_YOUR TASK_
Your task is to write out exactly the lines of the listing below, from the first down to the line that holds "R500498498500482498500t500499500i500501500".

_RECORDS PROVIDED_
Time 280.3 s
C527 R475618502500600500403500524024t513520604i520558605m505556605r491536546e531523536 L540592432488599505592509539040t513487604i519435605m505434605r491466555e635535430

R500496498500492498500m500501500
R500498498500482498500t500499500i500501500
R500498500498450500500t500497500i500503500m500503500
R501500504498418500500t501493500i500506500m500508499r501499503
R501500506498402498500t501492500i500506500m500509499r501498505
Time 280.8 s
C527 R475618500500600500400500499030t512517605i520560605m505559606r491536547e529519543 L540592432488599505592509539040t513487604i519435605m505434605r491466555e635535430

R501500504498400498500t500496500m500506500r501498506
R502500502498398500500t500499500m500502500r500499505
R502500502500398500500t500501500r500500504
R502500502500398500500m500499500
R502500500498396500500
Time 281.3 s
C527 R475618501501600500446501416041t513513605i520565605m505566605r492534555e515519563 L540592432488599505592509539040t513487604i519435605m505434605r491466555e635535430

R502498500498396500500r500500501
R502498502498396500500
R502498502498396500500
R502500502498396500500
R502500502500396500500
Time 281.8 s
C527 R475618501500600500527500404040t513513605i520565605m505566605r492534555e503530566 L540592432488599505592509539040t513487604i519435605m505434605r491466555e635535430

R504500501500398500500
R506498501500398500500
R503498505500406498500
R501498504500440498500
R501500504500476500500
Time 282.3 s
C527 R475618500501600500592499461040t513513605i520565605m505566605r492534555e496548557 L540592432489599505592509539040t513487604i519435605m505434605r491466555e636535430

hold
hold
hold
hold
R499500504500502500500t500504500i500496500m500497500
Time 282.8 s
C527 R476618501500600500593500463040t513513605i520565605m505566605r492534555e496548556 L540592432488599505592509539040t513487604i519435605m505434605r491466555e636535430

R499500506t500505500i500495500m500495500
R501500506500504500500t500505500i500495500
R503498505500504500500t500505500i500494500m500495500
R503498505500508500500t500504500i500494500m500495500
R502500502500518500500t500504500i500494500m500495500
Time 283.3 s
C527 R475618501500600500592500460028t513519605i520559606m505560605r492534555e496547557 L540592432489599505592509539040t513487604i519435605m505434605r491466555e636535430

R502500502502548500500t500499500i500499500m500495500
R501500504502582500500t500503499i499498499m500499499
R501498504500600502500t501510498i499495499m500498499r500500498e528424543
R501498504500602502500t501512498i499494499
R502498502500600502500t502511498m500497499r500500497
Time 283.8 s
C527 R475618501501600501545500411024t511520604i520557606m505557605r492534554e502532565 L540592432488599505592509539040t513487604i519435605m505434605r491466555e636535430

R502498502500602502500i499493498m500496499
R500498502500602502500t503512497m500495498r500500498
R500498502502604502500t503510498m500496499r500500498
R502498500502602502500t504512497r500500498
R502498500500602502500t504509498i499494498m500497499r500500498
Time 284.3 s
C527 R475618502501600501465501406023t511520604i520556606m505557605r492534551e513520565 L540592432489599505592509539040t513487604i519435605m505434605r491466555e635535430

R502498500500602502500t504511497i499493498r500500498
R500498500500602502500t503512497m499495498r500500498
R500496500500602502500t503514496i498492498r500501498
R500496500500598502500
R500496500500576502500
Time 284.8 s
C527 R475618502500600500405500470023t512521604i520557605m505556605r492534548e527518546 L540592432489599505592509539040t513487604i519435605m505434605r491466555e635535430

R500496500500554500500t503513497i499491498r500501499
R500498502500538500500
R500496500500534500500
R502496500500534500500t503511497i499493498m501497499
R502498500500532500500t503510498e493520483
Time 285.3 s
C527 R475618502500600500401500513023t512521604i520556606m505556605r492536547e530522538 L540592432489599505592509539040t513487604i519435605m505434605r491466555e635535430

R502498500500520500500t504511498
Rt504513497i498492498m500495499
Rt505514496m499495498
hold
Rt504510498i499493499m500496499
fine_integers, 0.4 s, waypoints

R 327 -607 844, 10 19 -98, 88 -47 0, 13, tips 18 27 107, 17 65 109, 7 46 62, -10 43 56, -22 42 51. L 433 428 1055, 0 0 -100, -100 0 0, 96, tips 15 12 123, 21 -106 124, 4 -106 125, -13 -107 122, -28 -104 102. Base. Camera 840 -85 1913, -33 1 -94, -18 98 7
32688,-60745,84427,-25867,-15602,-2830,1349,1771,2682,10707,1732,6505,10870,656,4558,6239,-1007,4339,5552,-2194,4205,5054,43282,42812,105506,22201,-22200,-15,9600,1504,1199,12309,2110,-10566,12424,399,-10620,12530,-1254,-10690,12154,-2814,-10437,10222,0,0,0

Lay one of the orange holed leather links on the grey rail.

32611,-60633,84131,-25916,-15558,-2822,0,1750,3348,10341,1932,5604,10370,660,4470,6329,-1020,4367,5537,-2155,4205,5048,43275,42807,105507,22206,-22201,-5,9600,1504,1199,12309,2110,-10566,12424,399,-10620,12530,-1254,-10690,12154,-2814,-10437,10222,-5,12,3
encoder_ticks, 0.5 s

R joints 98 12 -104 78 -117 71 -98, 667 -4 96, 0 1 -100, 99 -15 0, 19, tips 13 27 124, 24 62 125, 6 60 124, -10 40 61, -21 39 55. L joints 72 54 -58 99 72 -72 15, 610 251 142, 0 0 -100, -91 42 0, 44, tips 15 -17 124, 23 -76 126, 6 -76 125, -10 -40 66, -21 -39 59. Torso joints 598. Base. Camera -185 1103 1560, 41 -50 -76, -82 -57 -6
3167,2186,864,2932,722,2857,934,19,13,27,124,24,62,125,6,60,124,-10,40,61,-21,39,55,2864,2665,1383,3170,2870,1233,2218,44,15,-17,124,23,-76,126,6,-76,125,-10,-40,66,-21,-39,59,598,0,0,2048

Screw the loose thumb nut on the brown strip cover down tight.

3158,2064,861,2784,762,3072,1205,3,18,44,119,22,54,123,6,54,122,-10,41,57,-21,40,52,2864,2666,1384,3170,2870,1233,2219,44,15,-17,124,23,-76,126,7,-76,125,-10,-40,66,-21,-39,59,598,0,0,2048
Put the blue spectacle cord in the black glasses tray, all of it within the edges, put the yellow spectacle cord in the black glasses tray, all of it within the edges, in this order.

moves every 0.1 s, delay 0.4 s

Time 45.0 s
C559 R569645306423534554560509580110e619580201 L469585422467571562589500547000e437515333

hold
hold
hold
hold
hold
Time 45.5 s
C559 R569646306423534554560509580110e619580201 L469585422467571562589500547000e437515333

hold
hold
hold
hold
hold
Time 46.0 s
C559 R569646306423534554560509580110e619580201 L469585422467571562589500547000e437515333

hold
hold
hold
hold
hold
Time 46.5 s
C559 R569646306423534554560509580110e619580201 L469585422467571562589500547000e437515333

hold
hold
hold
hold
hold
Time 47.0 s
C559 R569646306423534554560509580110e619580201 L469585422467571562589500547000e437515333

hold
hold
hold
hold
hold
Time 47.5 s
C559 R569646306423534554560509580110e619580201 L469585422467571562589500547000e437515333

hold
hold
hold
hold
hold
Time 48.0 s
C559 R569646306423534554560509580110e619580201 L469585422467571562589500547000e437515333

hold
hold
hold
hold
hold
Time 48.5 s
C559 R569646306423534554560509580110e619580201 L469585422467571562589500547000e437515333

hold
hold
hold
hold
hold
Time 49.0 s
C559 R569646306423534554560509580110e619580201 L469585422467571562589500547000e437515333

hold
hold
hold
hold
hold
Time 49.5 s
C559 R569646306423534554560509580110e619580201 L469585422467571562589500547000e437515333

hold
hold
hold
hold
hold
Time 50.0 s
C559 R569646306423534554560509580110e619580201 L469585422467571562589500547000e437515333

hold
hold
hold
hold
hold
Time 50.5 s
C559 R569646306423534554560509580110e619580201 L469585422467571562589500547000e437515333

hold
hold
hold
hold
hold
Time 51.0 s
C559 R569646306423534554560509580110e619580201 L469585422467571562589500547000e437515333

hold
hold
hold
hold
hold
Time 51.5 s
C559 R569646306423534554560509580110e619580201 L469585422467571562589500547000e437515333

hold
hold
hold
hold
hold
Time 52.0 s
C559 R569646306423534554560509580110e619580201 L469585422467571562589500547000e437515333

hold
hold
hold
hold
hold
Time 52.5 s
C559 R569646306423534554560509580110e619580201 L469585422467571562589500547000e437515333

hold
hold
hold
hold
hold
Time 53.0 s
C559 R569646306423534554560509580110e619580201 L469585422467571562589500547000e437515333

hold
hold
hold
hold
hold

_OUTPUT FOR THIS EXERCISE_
Time 280.3 s
C527 R475618502500600500403500524024t513520604i520558605m505556605r491536546e531523536 L540592432488599505592509539040t513487604i519435605m505434605r491466555e635535430

R500496498500492498500m500501500
R500498498500482498500t500499500i500501500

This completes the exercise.